Fernando Fischmann

Innovation Is Marketing’s Job, Too

15 May, 2015 / Articles
Fernando Fischmann

When I took over as chief marketing officer at GE, the mandate from CEO Jeff Immelt was to make marketing a vital operating function that could drive organic growth. We realized early on that it wouldn’t be enough for marketers just to focus on advertising and external messaging. We were in a unique position to integrate ideas and teams across the company, and to draw insights from the outside world. So we signed up to fight in a bigger way for the market and GE’s place in it.

GE’s best path to organic growth is to continue the world-changing innovation it has always been known for. The ethos of restless invention has driven us since the days of Thomas Edison. In marketing, we resolved to fuel that innovation, and also to make our own efforts as creative and valuable as the products coming out of our R&D labs.

Now, after more than a decade of experimentation, I can share the formula we’ve developed. Tested and proven at GE, it might be similarly effective for other marketers looking to create value and drive innovation in their businesses.

Go to new places. GE’s marketers have to be explorers, seeking out new places and bettering our understanding of what people need in every corner of the globe. We’ve found this to be true across industries, but particularly in health care. It’s wonderful to be trusted to create sophisticated products for highly trained physicians at world-class medical centers. But if we also want to compete in the world’s fastest growing markets, we also need to see that, in many places, power supplies are intermittent and the medical professionals interacting with patients are mainly midwives and practitioners with limited training. Marketers can provide that kind of insight and fight for better outcomes for customers in the markets we serve.

Here’s an example of what can happen when we do: GE now sells ultrasound machines that are portable and durable enough to simply be trekked in to wherever they are needed. Using them is almost as simple as flicking the on/off switch; red and green lights serve as indicators. And therefore, pregnant women in remote locations are better served. For GE, the value doesn’t end there. When marketers are empowered to understand where the world is going, the fresh understanding they deliver of what customers value and how to deliver that value can be scaled across the company.

Shape the market early. The really good innovations – the ones that change the world – need to be explained before they’re accepted. Recently, for example, I’ve been posing this question to our markets: What happens when billions of machines come online and start communicating? As we enter the age of the Industrial Internet (GE’s term for that invisible web connecting all these brilliant machines), it’s up to marketers to define for regular people and business customers how this new reality will drive different outcomes. At the same time, our explanatory powers can push our own company to do its best thinking about the possibilities for connecting industrial technology, analytics, and user experiences.

Because this is the kind of breakthrough innovation that GE excels at, one of our mantras in marketing is “mindshare before market share.” We’ve had to achieve that with ecomagination and, more recently, with GE’s innovations in advanced manufacturing. It has meant becoming a content factory – telling stories across media and methods from data to videos to social media. Through good storytelling and by connecting with others who share interests in getting those stories out, we help shape the markets in which GE’s offerings will be able to deliver value. We anticipate what our customers – future and present – will need, and describe it. Long before customers are clamoring for specific solutions, marketing is setting the stage.

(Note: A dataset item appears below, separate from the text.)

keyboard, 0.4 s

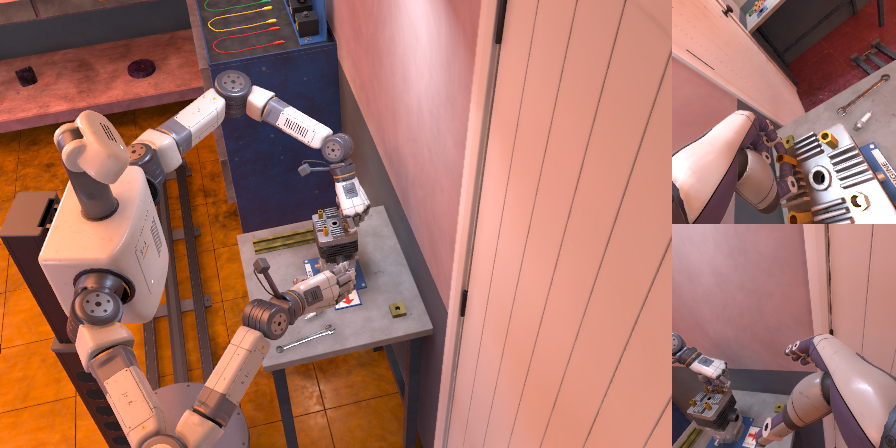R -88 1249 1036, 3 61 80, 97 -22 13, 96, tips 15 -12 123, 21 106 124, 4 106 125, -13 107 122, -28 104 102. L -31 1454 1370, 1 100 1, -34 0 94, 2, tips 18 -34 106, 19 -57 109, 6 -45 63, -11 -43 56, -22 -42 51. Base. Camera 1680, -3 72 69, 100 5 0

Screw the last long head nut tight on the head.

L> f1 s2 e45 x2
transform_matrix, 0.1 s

Incubate new businesses and models. Part of marketing’s mandate at GE is to find ways the company has not thought of before to promote ongoing innovation. That can be as simple as creating a “protected class” of ideas that are therefore given more time to prove their value. This kind of treatment gave rise to the Durathon battery, which provides backup power for cell towers in parts of Africa where the electricity supply is intermittent. The technology began life as a project to create a battery for a hybrid locomotive; only later was it adapted for other applications. Another boost to innovation via marketing has been FastWorks, a program designed to integrate startup culture into our DNA. It simplifies development and gets products to market faster.

Invite others in. At GE, we don’t want to solve every problem alone. Partnerships are the path to speed and scale. That’s why we’ve established connections with the data competition site Kaggle, the cloud-based engineering platform GrabCAD, and the invention factory Quirky. We’ve taken to market several creations that came to us through Quirky inventors, including the sleek Aros air conditioner. These opportunities evolved from marketing people asking simple questions: Are we open to creating meaningful new partnerships? Are we experimenting often and in new spaces? Demolishing the barriers between innovators at GE and makers outside the company has expanded our creative territory, and it’s just one more way we’re fighting for the market.

Back when Edison was alive, there were still a few mad scientists around trying to invent a perpetual motion machine. Of course, given the laws of physics, it isn’t possible. But when a marketing department helps to fuel the very innovations it promotes, it can feel like it is. Perpetual-motion marketing – marketing that connects the company’s offerings to markets, and in making those connections generates new energy around invention – is a minor miracle we can achieve. And for a company whose future depends on innovation, it might be the only way to go.